The Patriot Post® · Revisionist History Strikes Yale
Yale University has joined the Left’s campaign of historical purges. Not that it was unforeseen or unexpected. We alerted readers to Yale’s disgraceful capitulation to revisionist history back in August, when the school formed a Committee to Establish Principles on Renaming. It’s goal? To “develop clearly delineated principles to guide the university’s decisions on proposals to remove a historical name from a building or similarly prominent structure or space on campus.”
Six months later, the institution has declared officially that John C. Calhoun will no longer represent Calhoun College, a residential college erected in 1933 whose moniker, we’re haughtily lectured, improperly dignifies the racist ex-politician and Yale alumnus. His replacement will be Grace Hopper, who served in the Navy and became famous for developing the field of computer science. Calhoun, like so many during his time, was a passionate promoter of slave ownership, an admittedly regrettable and indefensible position that, curiously, has culminated into a pivotal sticking point some 167 years after his death. Enter Case No. Umpteen in bizarre selective outrage and double standards.
As Roger Kimball observes in The Wall Street Journal, “Calhoun owned slaves. But so did Timothy Dwight, Calhoun’s mentor at Yale, who has a college named in his honor. So did Benjamin Silliman, who also gives his name to a residential college, and whose mother was the largest slave owner in Fairfield County, Conn. So did Ezra Stiles, John Davenport and even Jonathan Edwards, all of whom have colleges named in their honor at Yale.” Where are the demands to repudiate them and others like Elihu Yale, whose early benevolence not only helped facilitate the development of Yale College but eventually persuaded school officials to name the school after him?

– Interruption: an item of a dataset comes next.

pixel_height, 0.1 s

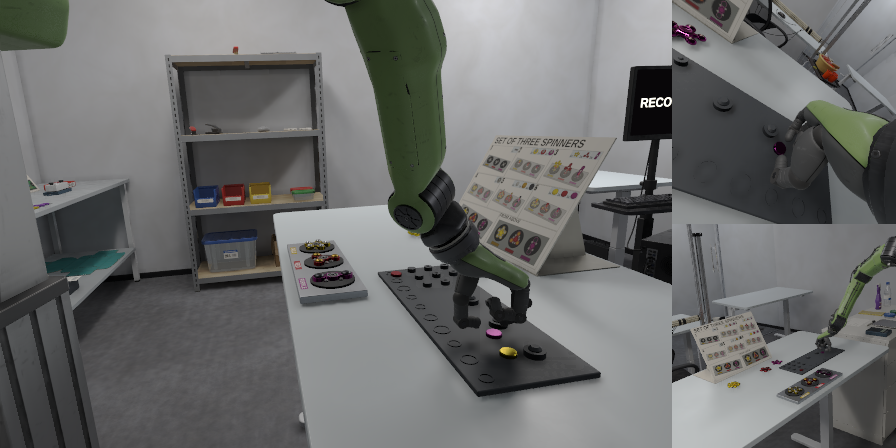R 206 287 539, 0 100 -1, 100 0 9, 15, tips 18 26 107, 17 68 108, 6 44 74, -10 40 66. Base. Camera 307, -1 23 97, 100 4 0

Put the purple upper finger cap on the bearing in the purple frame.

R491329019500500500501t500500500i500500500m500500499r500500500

As Kimball explains, “[W]hereas the 11th edition of the Encyclopaedia Britannica praises Calhoun for his ‘just and kind’ treatment of slaves and the ‘stainless integrity’ of his character, Elihu Yale had slaves flogged, hanged a stable boy for stealing a horse, and was eventually removed from his post in India for corruption. Is all that not ‘fundamentally at odds’ with the mission of Peter Salovey’s Yale?” Apparently, the administration doesn’t have time to contemplate such things. It’s too busy sanctioning parties for the less-than-honorable Black Panthers.